Thanks! For sigma_global_sd, I will just remove it and use default prior.

Here is how I specify the model:

      fit.m <- brm(    
        bf(sp.count ~ 0 + Intercept + sc.prop + (1 | gene) + offset(log(cs))),           
        data = data2fit.all, 
        prior = bpriors, stanvars = stanvars,                                      # this line passes the prior & modified parameter blocks into brm()
        control = list(adapt_delta = 0.99, max_treedepth = 15),
        save_pars = save_pars(all = TRUE),                                                   
        family = zero_inflated_negbinomial(),
        iter = 2000, chains = 4, cores = 4

bpriors and stanvars are provided at the beginning of my question.
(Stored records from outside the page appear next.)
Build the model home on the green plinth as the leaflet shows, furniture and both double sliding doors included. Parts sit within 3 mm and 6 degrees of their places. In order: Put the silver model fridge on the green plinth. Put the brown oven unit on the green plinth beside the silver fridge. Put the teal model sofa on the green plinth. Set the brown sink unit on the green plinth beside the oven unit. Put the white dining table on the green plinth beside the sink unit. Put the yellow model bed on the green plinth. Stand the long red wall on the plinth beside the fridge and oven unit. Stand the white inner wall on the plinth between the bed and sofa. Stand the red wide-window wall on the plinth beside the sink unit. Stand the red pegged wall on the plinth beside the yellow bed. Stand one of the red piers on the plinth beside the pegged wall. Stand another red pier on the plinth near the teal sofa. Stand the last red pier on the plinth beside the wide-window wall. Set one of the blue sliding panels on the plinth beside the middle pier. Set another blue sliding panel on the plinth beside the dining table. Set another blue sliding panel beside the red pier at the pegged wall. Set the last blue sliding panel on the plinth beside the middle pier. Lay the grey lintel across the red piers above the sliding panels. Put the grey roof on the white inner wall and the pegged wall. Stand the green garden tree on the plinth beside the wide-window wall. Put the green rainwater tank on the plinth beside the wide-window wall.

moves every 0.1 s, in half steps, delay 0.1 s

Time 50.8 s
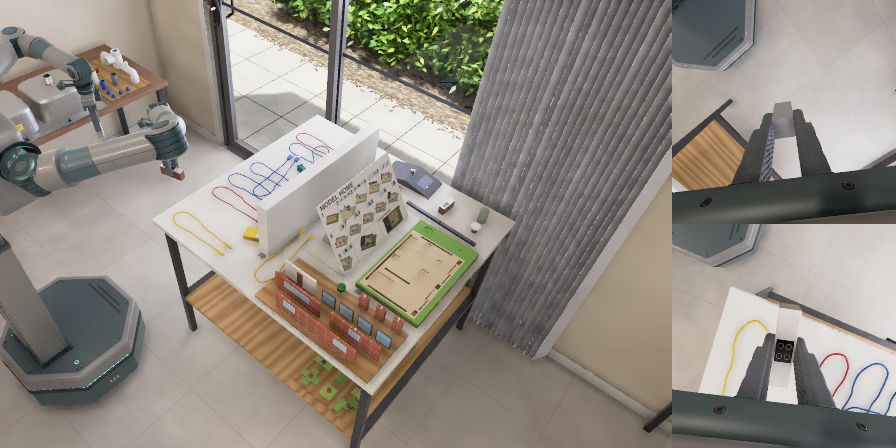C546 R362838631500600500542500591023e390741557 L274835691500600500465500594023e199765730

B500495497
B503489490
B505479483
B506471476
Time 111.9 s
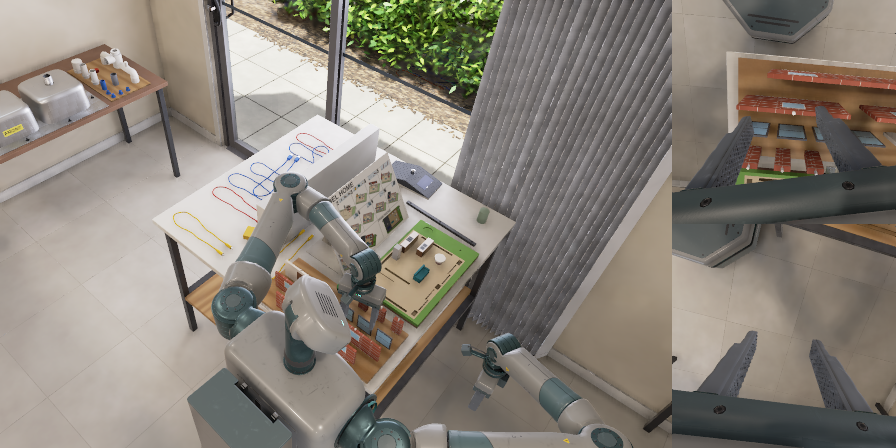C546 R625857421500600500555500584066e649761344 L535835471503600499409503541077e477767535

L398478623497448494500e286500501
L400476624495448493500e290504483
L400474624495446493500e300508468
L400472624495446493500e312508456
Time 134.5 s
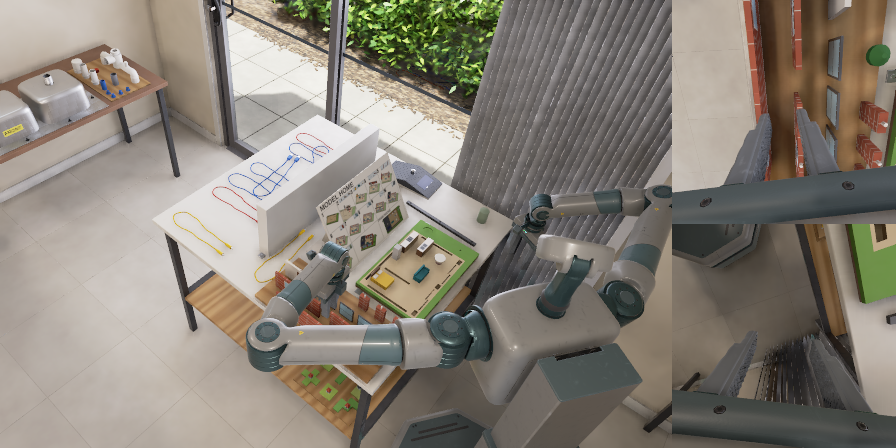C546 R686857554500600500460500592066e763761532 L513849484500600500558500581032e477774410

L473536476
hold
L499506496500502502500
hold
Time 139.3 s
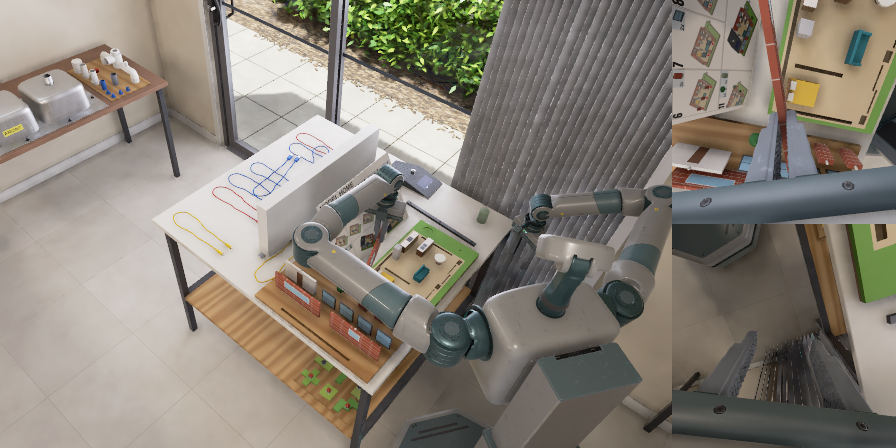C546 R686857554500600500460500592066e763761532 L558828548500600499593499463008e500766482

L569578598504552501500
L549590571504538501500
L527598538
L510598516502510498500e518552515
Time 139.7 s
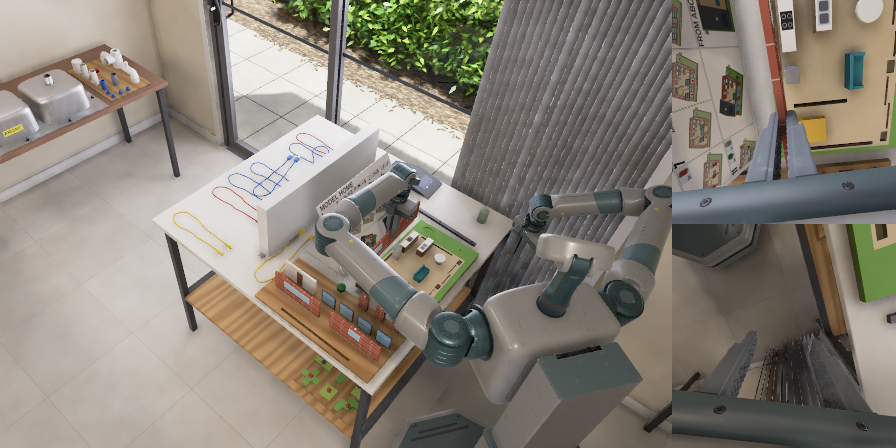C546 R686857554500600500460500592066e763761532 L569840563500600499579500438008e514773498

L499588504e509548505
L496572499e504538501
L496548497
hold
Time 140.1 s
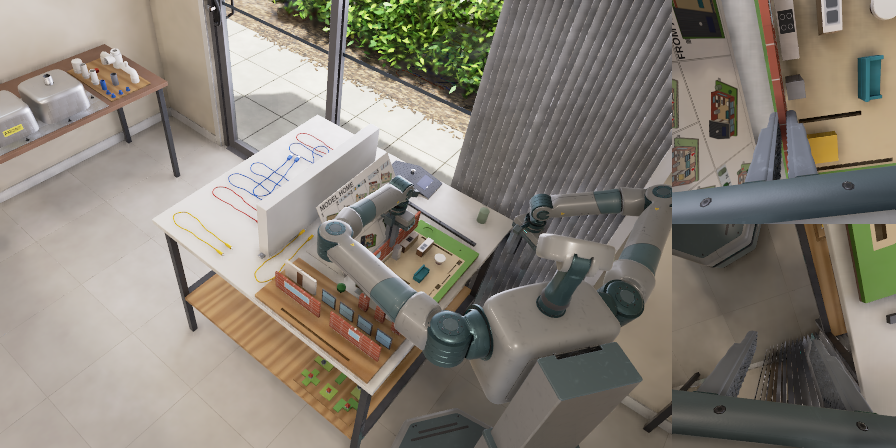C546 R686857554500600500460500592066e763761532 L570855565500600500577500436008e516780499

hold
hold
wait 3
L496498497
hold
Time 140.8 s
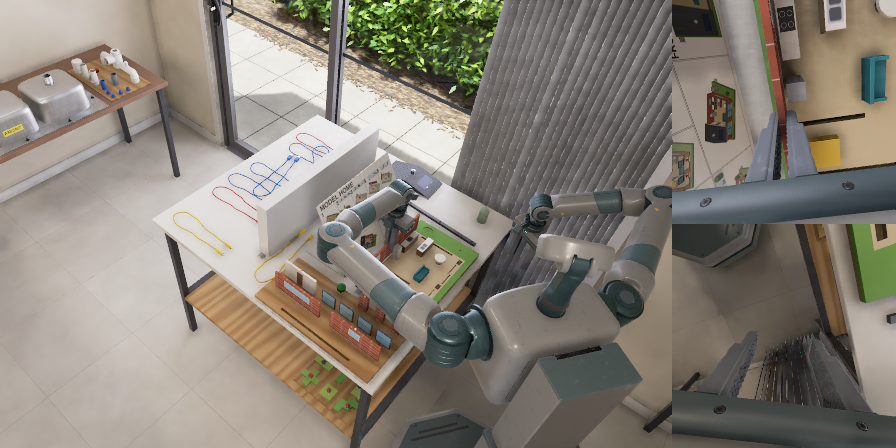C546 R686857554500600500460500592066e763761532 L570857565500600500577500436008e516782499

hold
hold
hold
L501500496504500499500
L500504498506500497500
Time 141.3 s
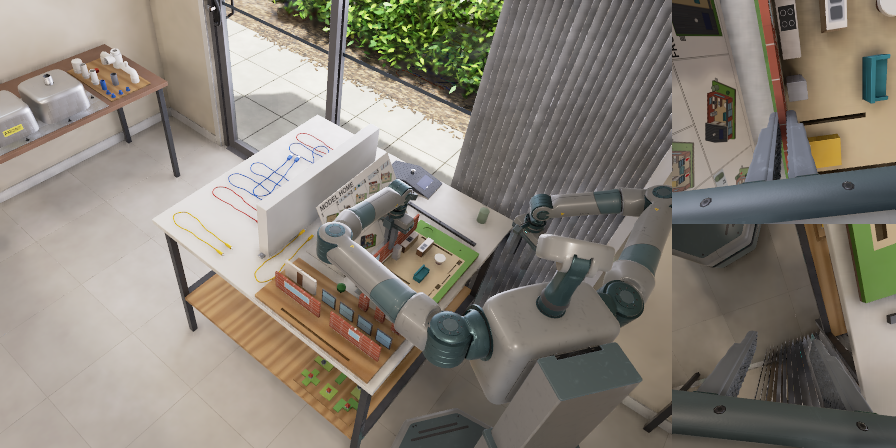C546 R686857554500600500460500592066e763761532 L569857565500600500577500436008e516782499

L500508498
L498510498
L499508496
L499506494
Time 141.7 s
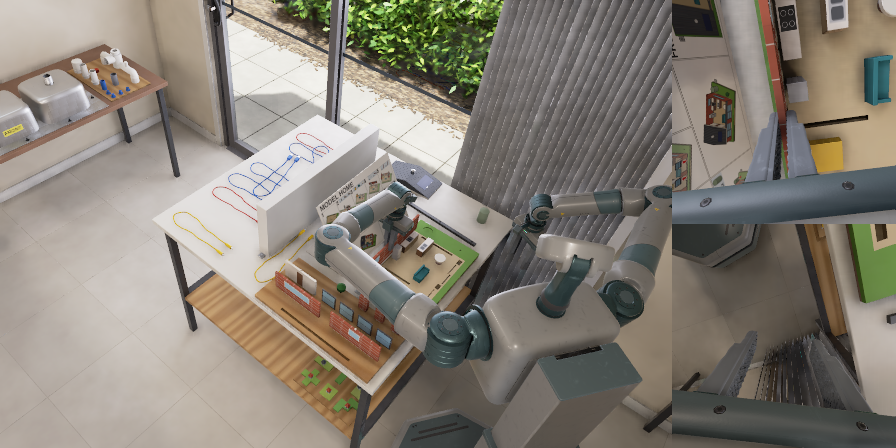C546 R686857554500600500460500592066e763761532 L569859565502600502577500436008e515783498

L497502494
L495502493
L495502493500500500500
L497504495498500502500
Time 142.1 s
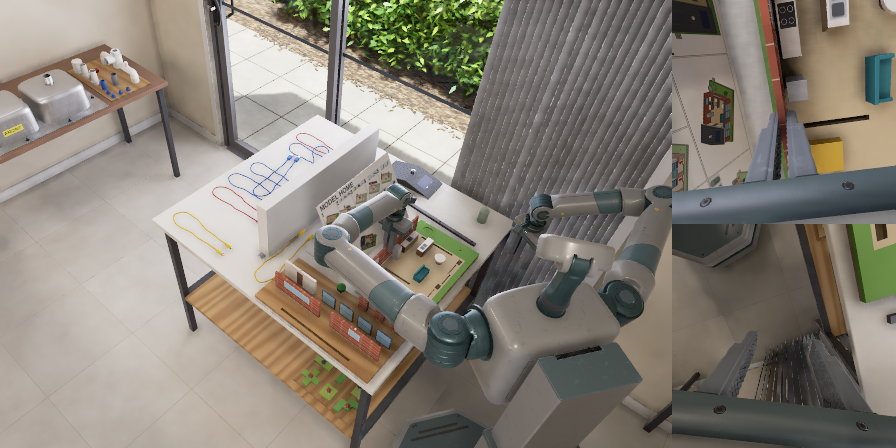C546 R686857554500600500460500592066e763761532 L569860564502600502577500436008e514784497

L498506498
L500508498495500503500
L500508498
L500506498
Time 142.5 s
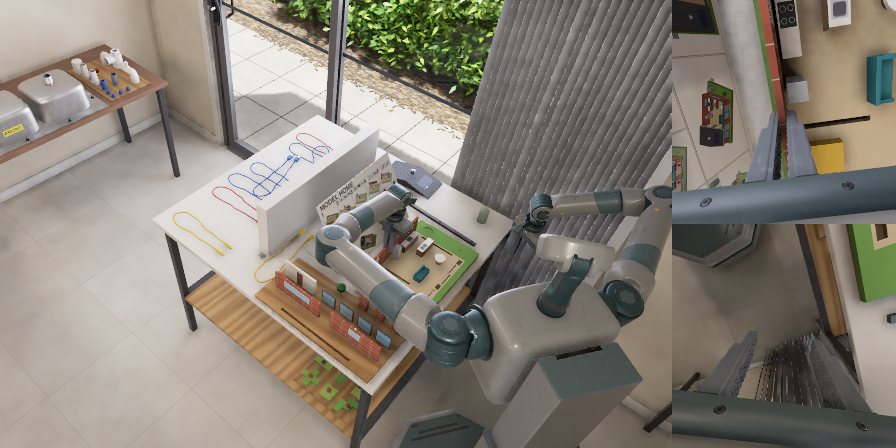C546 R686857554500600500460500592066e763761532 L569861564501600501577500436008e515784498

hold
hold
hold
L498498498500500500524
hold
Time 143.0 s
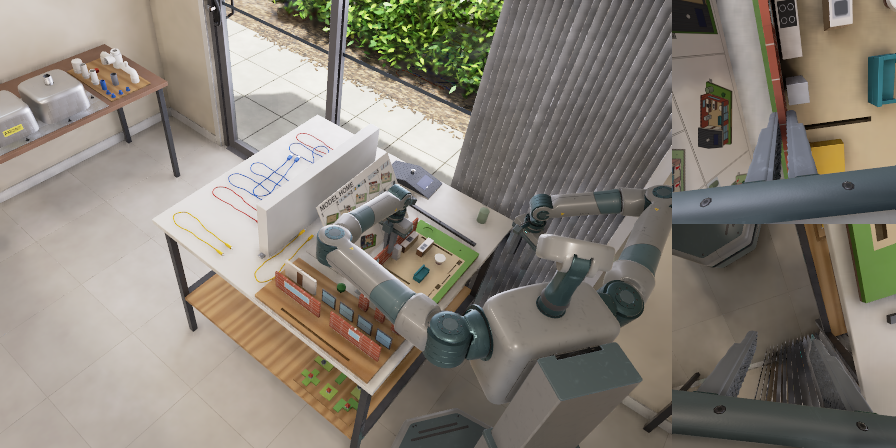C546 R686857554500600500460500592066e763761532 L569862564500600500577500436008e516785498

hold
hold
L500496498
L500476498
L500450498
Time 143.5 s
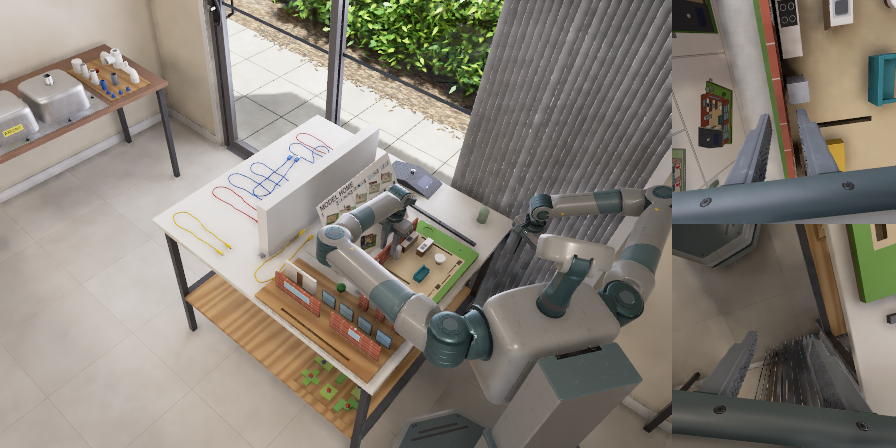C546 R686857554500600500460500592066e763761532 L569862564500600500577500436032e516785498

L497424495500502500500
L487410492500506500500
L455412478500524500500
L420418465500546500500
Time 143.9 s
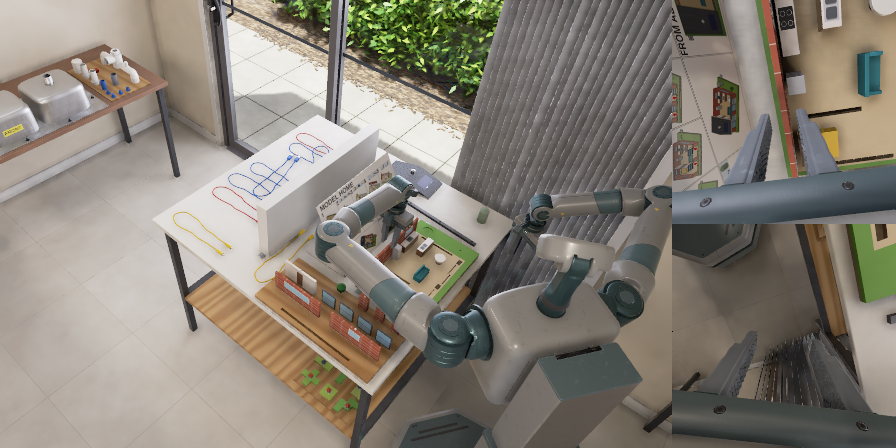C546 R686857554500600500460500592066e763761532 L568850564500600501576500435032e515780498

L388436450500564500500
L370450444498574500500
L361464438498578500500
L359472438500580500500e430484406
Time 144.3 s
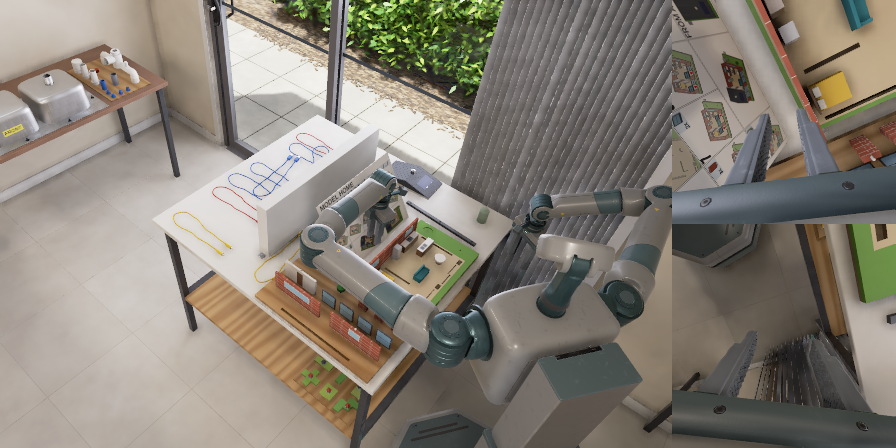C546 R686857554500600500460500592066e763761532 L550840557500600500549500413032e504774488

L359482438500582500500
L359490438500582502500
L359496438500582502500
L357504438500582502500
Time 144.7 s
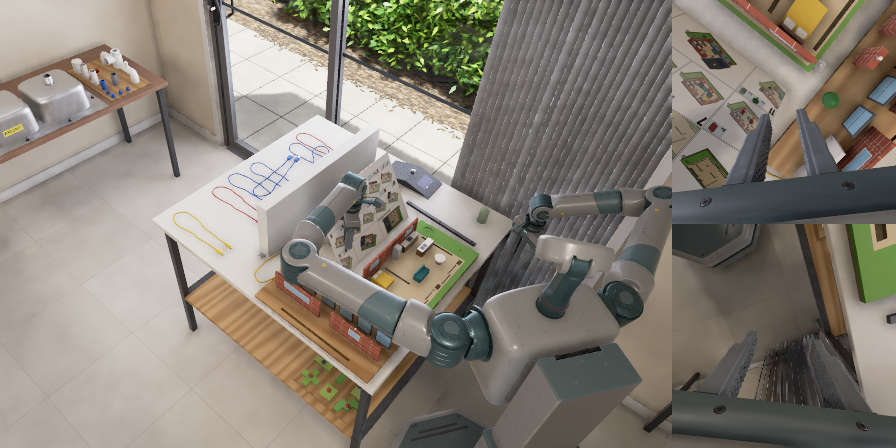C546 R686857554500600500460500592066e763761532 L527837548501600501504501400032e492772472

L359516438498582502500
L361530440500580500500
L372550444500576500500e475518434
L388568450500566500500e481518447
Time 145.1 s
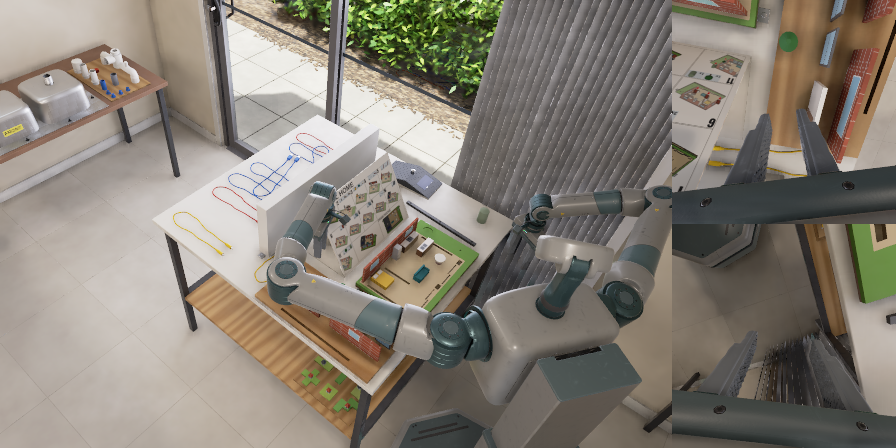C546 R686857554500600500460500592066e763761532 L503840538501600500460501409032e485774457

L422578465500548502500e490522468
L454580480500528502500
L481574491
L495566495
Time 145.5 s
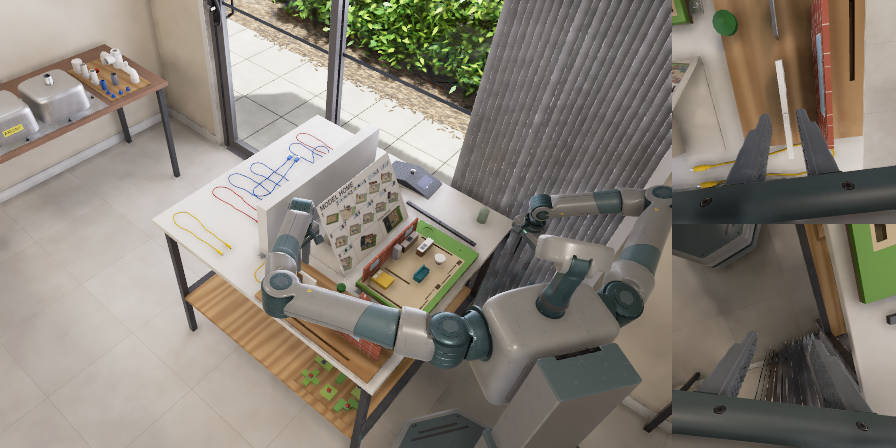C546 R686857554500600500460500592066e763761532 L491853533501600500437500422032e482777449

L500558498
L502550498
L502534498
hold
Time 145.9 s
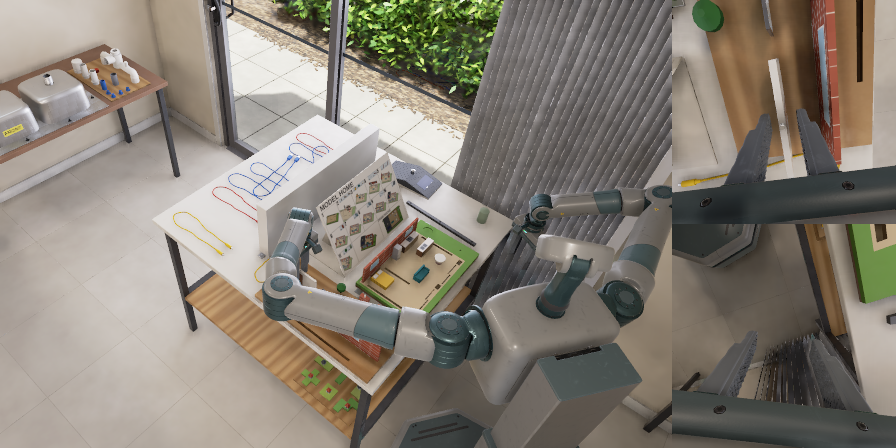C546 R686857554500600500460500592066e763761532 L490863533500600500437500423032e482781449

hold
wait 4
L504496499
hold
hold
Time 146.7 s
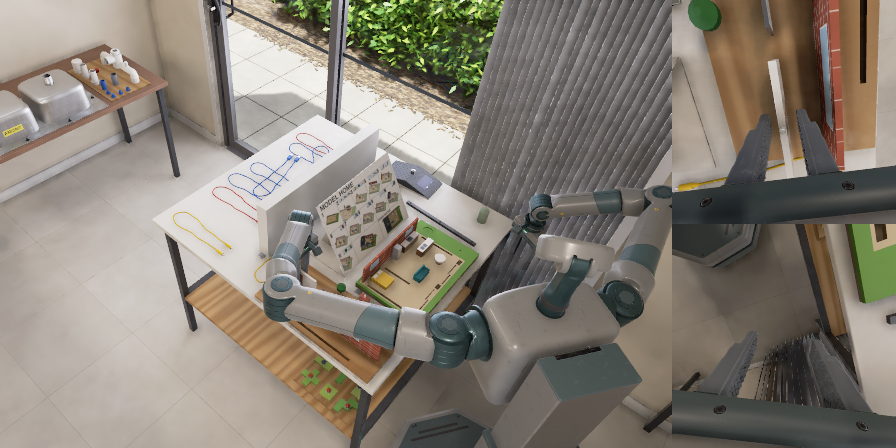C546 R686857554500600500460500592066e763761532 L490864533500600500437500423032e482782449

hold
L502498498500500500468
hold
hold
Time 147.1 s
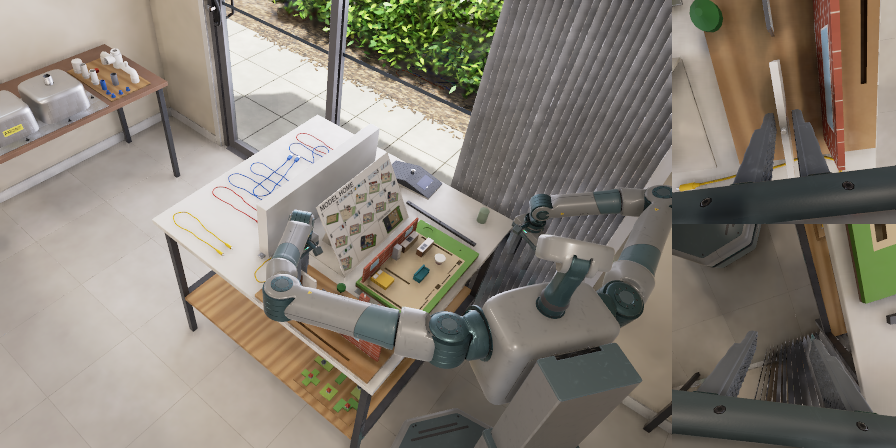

I think it is nothing but what you suggested, together with the manually specified priors. For the sake of simplicity, I will probably remove sigma_global_sd and sigma_gene_sd and use the default priors. Right now I am just trying to understand what difference would the hierarchical prior provide and how to interpret the additional parameters.

I think the purpose of specifying those hierarchical priors explicitly is because I want the priors for both alpha and alpha_i to be normal distribution with mean 0 and unknown variance. In the default setting, the prior for alpha is flat and the prior for alpha_i is student_t(3, 0, 2.5). I have seen people simply using normal(0,10) as priors for intercept and random effect but I kind of don’t want to specify a fixed standard deviation (10 here). I think this is the main reason why I specify these hierarchical priors instead of using default priors.